Some amateurs tend to go crazy installing DC grounds on every single piece of installed gear as if God commanded it so. One common practice is to ground the transceiver's chassis to the nearest hard point. If this cured a problem (ground loop or RFI related), then something else in your installation was amiss, and it's usually a poor coax connection or ground plane issue.

It's assumed that most vehicle manufacturers scatter ground connections hither and yon throughout the vehicle. That is not the case. While there are multiple ground connections made, the same ground points are used for any given sub-assembly. For example, there are no separate grounding points for each headlight. Indeed, they're common. Another way to look at this is, if power for more than one device comes from the same supply point (relay, switch, battery, etc.), then the grounds for those devices should also be common. In case you missed the point, this is to lessen any potential for a ground loop (pun intended).
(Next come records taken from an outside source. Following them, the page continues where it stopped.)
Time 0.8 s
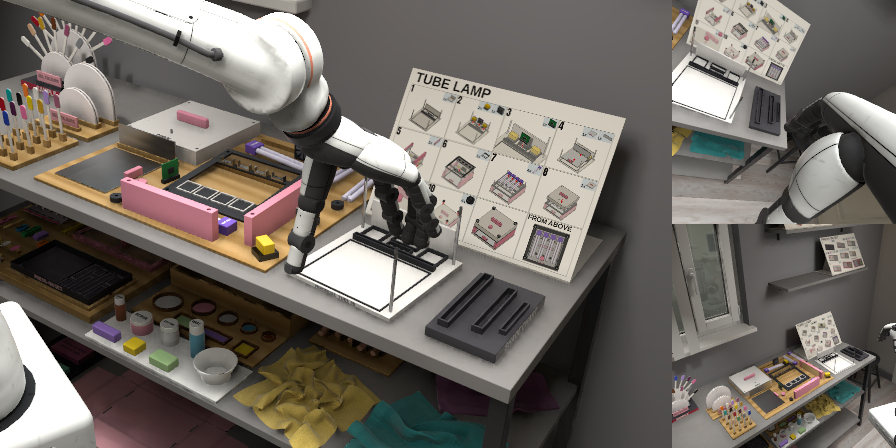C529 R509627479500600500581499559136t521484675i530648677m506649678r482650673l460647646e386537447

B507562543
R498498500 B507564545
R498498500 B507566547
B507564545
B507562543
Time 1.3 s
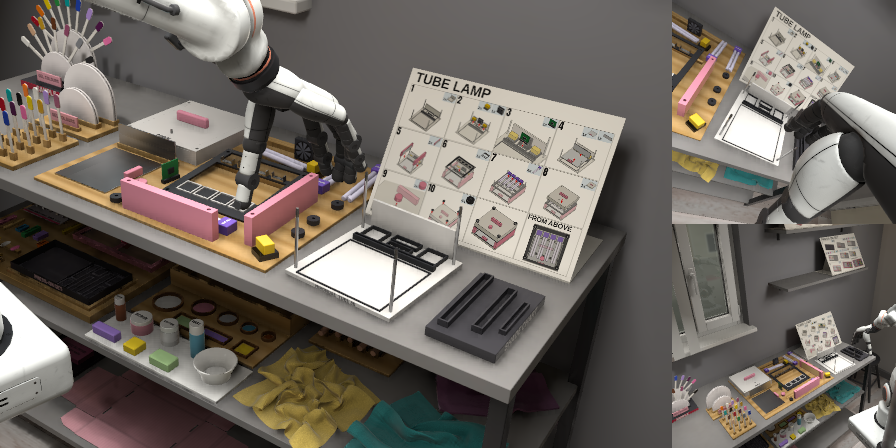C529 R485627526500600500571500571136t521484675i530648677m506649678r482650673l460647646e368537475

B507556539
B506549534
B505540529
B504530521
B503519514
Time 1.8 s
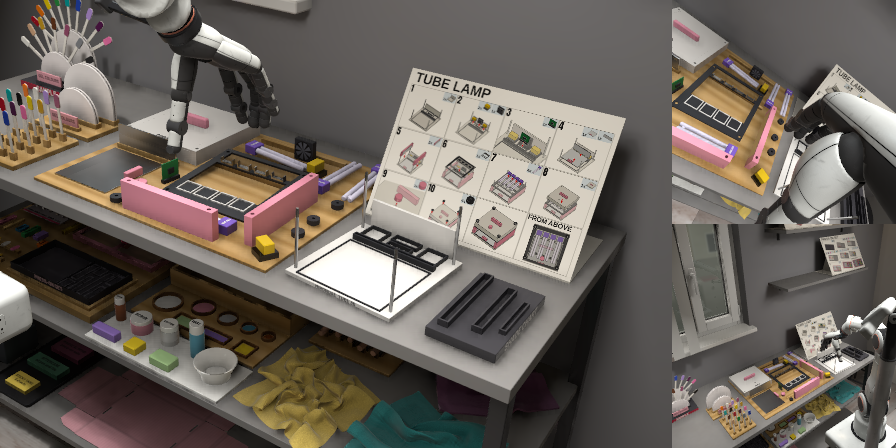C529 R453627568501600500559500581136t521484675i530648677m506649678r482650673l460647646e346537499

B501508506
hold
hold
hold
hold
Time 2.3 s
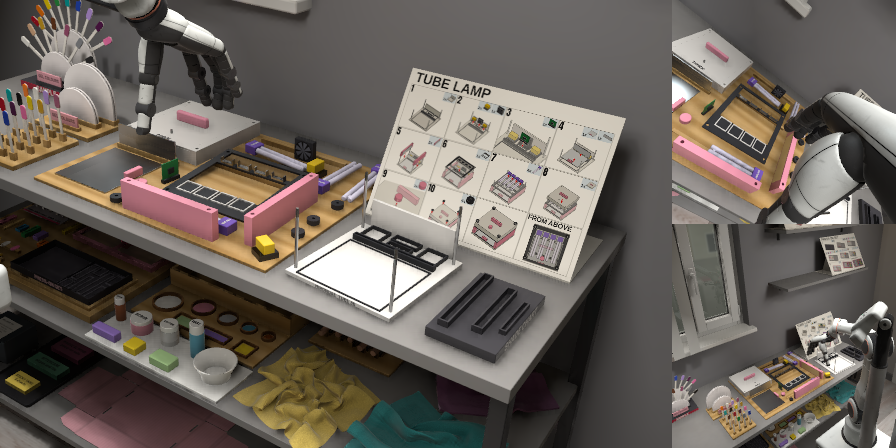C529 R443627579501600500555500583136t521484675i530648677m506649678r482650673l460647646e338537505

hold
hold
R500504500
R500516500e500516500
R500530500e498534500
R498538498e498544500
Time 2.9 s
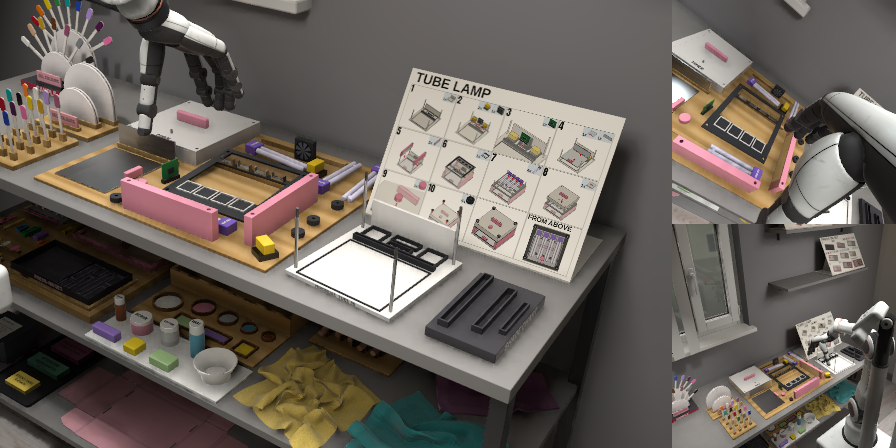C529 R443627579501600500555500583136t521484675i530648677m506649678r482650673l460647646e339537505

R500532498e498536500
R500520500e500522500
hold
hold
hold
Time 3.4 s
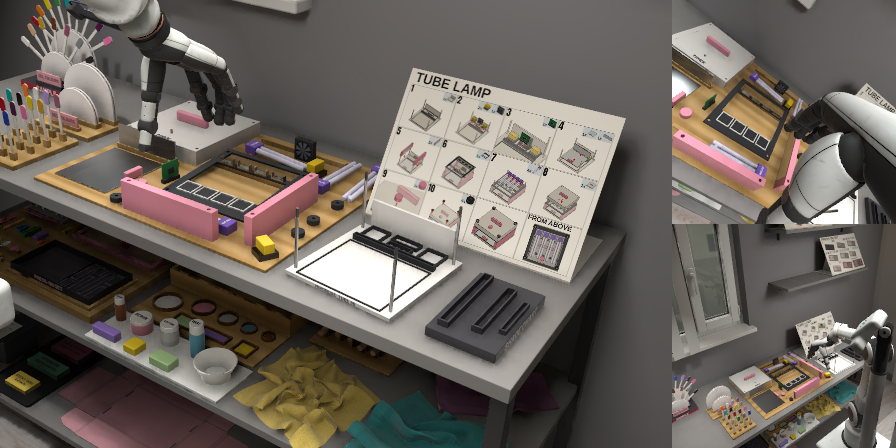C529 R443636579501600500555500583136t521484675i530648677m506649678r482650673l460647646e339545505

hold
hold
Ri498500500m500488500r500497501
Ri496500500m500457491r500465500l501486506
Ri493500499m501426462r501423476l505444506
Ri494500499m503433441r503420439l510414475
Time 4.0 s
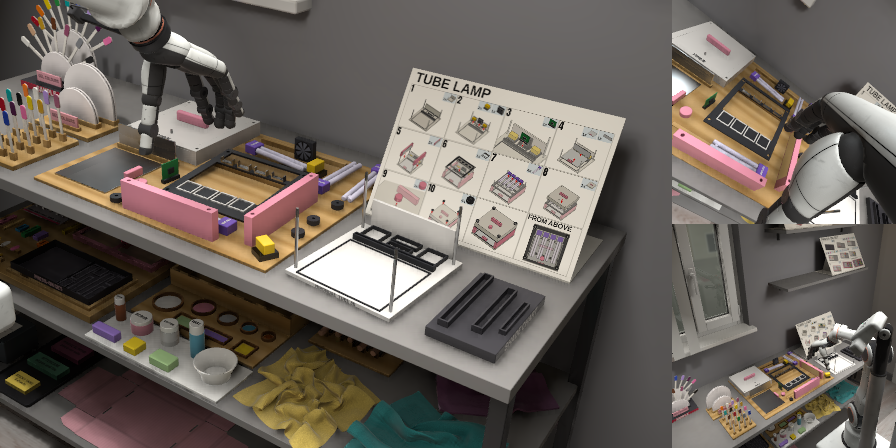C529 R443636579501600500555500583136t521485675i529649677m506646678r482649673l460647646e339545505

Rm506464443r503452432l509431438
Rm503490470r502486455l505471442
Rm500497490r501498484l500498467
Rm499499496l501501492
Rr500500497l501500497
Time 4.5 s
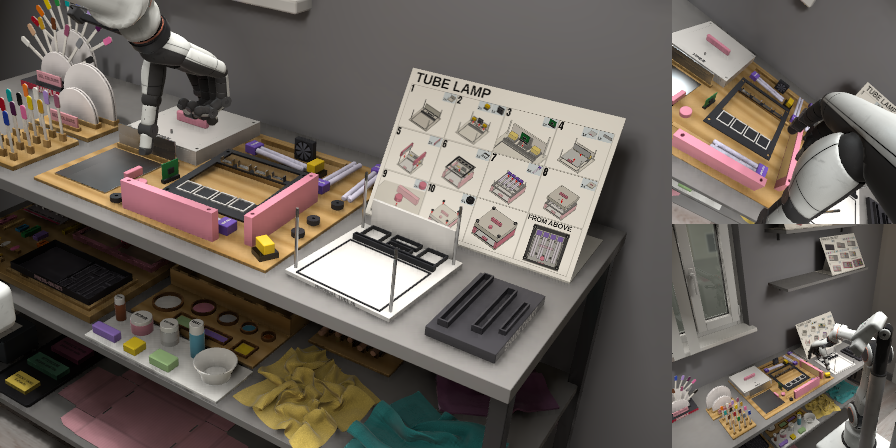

If you cause a potential to appear between two factory ground points (e.g., ground lead to a seat frame, positive lead to the battery), the resulting ground loop may manifest itself as an RFI problem. This is especially important when high currents are involved (amplifier use for example). Split beads, brute force filters, and ground straps ad nauseam, won't cure the apparent RFI simply because RFI is not the cause!

The most important point that can be made in preventing ground loops is to use correct wiring practices. Not only are direct battery connections necessary, adequate sized conductors and fuses are also required. The truth is, most factory supplied mobile transceiver power cables are barely adequate for the load. Extending them just adds insult to injury, unless you're using a RigRunner^® or other device equipped with over-sized cabling.

Tech Talk: If the wiring is inadequate (albeit directly connected to the battery), allowing excessive voltage drop under load, a ground loop can be the result. The reason why this is so, is rather complex, but has to do with factors discussed in the third paragraph of this section. Thus, as mentioned in the wiring article, the voltage drop, under full load, should be kept below .5 volts.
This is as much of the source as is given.